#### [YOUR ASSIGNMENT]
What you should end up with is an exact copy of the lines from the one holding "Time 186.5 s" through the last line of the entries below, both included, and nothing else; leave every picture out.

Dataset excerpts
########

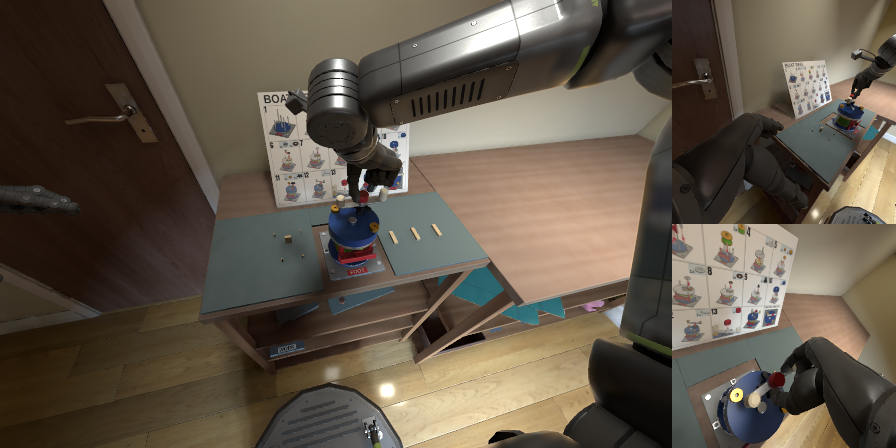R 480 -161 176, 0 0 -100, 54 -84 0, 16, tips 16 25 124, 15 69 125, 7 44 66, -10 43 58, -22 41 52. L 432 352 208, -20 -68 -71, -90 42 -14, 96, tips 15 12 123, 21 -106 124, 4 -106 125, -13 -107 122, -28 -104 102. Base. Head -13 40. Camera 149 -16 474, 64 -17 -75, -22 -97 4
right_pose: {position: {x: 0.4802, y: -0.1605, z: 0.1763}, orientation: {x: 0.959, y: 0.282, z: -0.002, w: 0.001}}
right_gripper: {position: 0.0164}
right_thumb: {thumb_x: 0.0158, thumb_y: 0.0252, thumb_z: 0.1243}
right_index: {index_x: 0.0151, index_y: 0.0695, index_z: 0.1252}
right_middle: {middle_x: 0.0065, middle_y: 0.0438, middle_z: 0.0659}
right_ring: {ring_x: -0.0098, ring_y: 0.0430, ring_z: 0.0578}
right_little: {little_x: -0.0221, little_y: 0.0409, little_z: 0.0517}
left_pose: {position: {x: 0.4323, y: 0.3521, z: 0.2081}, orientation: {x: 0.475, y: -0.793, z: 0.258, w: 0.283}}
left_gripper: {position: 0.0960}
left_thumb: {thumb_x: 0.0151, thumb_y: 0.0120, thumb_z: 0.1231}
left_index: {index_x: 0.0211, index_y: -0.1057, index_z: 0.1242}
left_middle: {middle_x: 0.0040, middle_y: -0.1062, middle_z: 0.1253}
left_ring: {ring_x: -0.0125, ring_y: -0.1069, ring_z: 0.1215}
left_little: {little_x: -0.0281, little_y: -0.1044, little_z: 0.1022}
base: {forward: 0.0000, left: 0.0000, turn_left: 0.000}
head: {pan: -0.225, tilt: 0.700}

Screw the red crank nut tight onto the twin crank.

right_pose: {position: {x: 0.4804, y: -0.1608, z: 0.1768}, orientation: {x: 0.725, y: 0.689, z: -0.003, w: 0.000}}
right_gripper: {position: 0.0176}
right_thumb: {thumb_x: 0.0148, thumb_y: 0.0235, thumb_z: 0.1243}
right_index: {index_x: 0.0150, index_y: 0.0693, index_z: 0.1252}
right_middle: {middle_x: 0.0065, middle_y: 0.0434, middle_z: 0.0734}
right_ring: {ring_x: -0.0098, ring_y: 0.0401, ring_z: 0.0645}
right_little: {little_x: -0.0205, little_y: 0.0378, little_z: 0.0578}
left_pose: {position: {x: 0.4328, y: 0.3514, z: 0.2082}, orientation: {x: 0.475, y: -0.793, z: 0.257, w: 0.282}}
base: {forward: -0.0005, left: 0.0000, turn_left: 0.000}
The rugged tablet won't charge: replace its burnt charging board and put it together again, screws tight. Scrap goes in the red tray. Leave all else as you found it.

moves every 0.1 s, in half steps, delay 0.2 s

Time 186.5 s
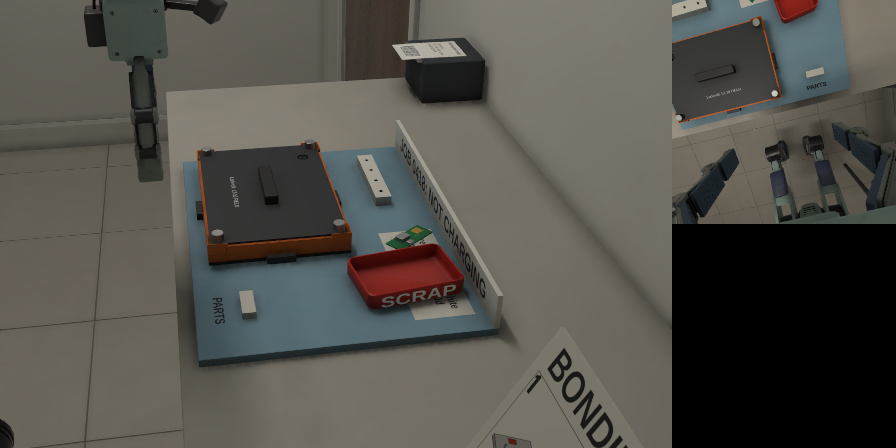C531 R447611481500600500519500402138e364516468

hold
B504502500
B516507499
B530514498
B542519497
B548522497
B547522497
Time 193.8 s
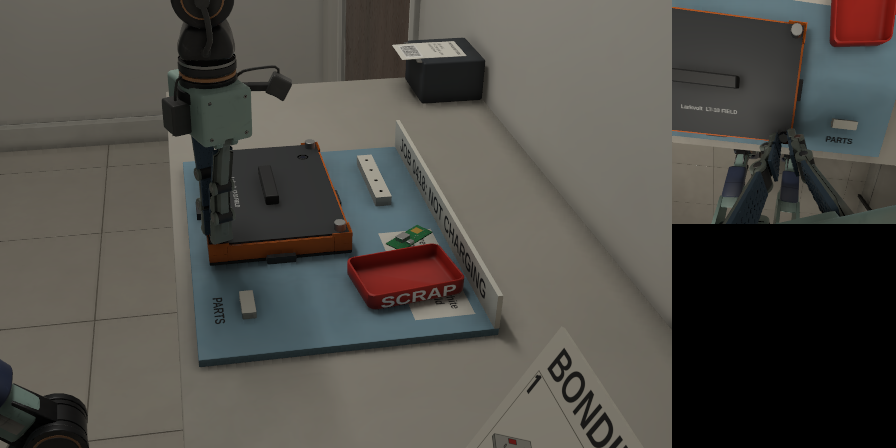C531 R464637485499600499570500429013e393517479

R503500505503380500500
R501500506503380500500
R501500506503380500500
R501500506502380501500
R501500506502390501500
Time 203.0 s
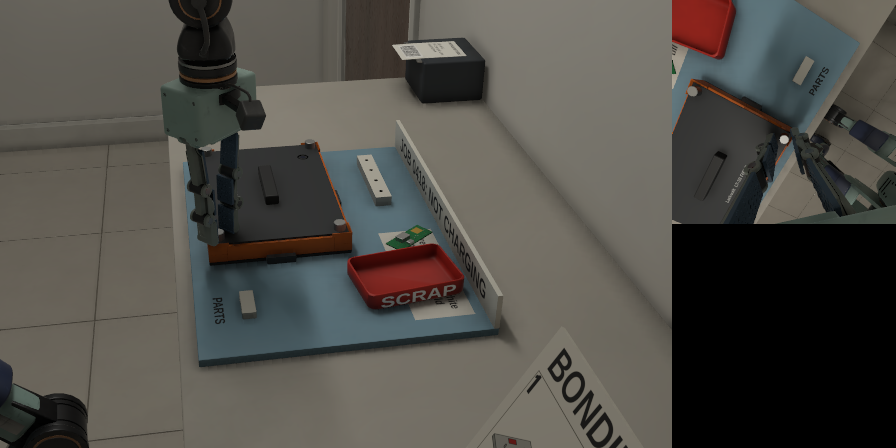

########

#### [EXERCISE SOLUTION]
Time 186.5 s
C531 R447611481500600500519500402138e364516468

hold
B504502500
B516507499
B530514498
B542519497
B548522497
B547522497
Time 193.8 s
C531 R464637485499600499570500429013e393517479

R503500505503380500500
R501500506503380500500
R501500506503380500500
R501500506502380501500
R501500506502390501500
Time 203.0 s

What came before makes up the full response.